After many tries, he gave up.
“I am a sad, heartbroken, ticketless man,” he said.
It turned out that even the mighty Ticketmaster couldn’t handle the demand for Swift’s Eras Tour, slated for the spring. Company executives blamed an unprecedented cyberattack by hackers and bots.
“We invited a million and a half that day to come and buy these tickets, but it’s a bit like partying. Everybody walked through that door at the same time with 3.5 billion requests,” said Michael Rapino, chief executive of Live Nation.
Swift, like Springsteen, is partly responsible for the breakdown. She endorsed the fan-verified effort to protect fans from scalpers. She also agreed with Ticketmaster to put millions of tickets on sale the same day.

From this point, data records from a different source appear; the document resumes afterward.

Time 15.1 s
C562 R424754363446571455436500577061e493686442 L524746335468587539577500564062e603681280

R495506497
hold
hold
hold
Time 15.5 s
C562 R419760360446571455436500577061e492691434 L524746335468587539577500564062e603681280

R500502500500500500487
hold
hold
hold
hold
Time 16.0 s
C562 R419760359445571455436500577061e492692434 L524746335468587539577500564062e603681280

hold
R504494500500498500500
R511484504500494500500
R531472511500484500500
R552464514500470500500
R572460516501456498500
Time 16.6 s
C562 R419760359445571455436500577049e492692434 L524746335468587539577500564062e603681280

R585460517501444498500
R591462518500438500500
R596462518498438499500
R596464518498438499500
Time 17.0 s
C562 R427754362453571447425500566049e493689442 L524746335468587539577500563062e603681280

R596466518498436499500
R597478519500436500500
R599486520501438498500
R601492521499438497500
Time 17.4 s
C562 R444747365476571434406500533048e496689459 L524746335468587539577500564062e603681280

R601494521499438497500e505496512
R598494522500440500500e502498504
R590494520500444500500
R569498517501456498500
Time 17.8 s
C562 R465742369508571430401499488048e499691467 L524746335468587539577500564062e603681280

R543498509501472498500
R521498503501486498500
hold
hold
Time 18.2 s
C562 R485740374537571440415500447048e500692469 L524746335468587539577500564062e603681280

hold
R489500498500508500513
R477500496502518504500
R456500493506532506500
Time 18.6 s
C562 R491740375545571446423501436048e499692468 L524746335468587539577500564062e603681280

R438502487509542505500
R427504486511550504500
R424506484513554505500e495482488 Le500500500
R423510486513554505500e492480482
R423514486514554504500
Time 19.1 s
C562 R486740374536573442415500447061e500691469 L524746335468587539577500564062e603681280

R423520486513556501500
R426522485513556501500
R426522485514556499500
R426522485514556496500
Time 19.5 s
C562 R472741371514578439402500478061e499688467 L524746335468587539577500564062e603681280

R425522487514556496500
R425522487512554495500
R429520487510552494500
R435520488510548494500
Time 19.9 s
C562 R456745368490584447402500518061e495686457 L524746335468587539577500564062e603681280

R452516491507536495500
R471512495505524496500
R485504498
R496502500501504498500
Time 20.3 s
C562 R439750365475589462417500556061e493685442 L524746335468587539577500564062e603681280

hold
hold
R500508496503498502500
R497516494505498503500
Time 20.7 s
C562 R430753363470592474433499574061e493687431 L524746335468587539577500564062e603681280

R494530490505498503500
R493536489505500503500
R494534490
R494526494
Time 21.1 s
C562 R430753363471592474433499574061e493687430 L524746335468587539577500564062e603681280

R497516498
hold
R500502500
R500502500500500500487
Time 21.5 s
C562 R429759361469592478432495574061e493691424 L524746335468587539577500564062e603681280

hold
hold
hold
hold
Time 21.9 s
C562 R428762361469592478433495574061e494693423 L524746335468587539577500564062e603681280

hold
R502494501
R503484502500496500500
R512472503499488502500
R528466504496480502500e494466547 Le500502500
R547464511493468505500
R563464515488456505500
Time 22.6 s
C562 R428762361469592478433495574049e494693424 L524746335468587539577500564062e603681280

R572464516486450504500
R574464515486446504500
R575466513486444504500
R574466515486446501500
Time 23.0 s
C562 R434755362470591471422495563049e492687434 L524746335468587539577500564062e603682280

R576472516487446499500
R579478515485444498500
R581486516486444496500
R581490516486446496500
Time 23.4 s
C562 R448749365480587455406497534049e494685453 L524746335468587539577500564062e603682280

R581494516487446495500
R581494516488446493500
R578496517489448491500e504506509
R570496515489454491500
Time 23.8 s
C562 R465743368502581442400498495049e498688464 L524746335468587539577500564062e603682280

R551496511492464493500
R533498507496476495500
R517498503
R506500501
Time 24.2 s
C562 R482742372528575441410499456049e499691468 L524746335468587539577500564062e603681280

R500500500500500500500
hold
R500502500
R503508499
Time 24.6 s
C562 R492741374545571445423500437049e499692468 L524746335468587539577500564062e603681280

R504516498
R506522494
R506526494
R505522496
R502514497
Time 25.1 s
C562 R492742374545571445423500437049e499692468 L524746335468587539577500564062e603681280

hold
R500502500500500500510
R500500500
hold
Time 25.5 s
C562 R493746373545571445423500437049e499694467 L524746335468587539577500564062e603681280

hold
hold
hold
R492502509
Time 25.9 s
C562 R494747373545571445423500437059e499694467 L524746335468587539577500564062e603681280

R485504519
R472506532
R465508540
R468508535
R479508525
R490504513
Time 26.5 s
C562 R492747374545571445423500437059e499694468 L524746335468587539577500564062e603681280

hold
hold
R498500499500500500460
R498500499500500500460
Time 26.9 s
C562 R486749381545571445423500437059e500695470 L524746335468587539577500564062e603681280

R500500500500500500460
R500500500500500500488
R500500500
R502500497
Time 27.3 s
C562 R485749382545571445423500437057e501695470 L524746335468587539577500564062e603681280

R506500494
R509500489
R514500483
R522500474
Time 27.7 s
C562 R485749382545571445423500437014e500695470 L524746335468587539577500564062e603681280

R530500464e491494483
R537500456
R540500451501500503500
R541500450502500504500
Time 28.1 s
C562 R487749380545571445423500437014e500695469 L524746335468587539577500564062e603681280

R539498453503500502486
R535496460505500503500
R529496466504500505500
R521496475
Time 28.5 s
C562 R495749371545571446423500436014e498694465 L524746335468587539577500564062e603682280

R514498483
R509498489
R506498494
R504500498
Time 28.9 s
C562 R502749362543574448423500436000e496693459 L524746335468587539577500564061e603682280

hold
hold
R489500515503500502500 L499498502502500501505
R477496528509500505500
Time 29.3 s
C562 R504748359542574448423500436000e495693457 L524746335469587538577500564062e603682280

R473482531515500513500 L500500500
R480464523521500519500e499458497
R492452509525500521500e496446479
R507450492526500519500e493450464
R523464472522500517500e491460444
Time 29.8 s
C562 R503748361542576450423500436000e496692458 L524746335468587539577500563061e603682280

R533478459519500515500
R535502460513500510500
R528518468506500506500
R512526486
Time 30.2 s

“She wanted to blow up the internet, and she literally did,” Budnick said. “Ticketmaster should have said no.”
Swift later said of Ticketmaster, “we asked them, many times, if they could handle this type of request and were assured they could.”
And why would Swift want to break the internet?
“She wanted to be able to say she sold out stadiums across the country” in a single day, Lefsetz said.
Carolyn Sloane, an economist at the University of California, Riverside, is another Swift fan who tried unsuccessfully to secure a ticket for the Eras Tour.
“I tried to sign up for the presale, and I don’t think it even confirmed me as a real person,” she said.
Swift and her team likely regret trying to break Ticketmaster’s single-day sales record, which they did, Sloane said. “But I think it’s unfair to direct all this anger at Taylor.”
Fans come to Ticketmaster with unrealistic expectations. According to one estimate, Swift would have had to perform 900 stadium shows to meet the demand for tickets for her tour.
This imbalance between supply and demand causes chaos when an artist of Swift’s stature announces a tour. It pushes ticket prices into the stratosphere.
“And it comes down to what makes people think it’s worth paying $500 to see Taylor Swift or Beyoncé. And there’s nothing rational about it,” said Steve Waksman, professor of music at Smith College and author of “Live Music in America: A History from Jenny Lind to Beyoncé.”
Beyoncé and Swift are rich beyond imagination. Yet to capitalize on that income, they and most of their millennial peers need gig income. The advent of music file sharing with Napster in 1999 triggered the decline of lucrative album sales.
“Before Napster, they were touring to promote an album that they were trying to sell,” Sloane said. “Now they’re releasing an album to tour.”
The entire price of a three-digit ticket goes to the artist. Service fees, often totaling 20% of face value, go mostly to the site, with smaller portions reserved for credit card fees and Ticketmaster itself.
When fans complain, Ticketmaster takes the heat.
“Ticketmaster is a cover for acts,” Lefsetz said. “Ticketmaster doesn’t do anything that the deeds don’t approve of. It is the actions that set the price.
Springsteen and Swift have publicly complained about Ticketmaster, but such outbursts are rare. Ticketmaster’s market dominance leaves artists with few alternatives, analysts say.
“If you don’t choose to use Ticketmaster as your box office, as an artist, you can potentially be kicked out of every good venue in the country,” Sloane said.
Congress and the Biden administration could try one of many reforms to fix the concert ticket problem. They could crack down on the scalper market driving prices up. They could restrict the resale of tickets for profit. They could print the buyer’s name on each ticket, like airlines do. They could break up Live Nation.
They could. But industry analysts don’t think they will.
“It’s a matter that nobody in Congress understands,” Lefsetz said. “They want to get noticed by the public, which is irrational and not understanding either.”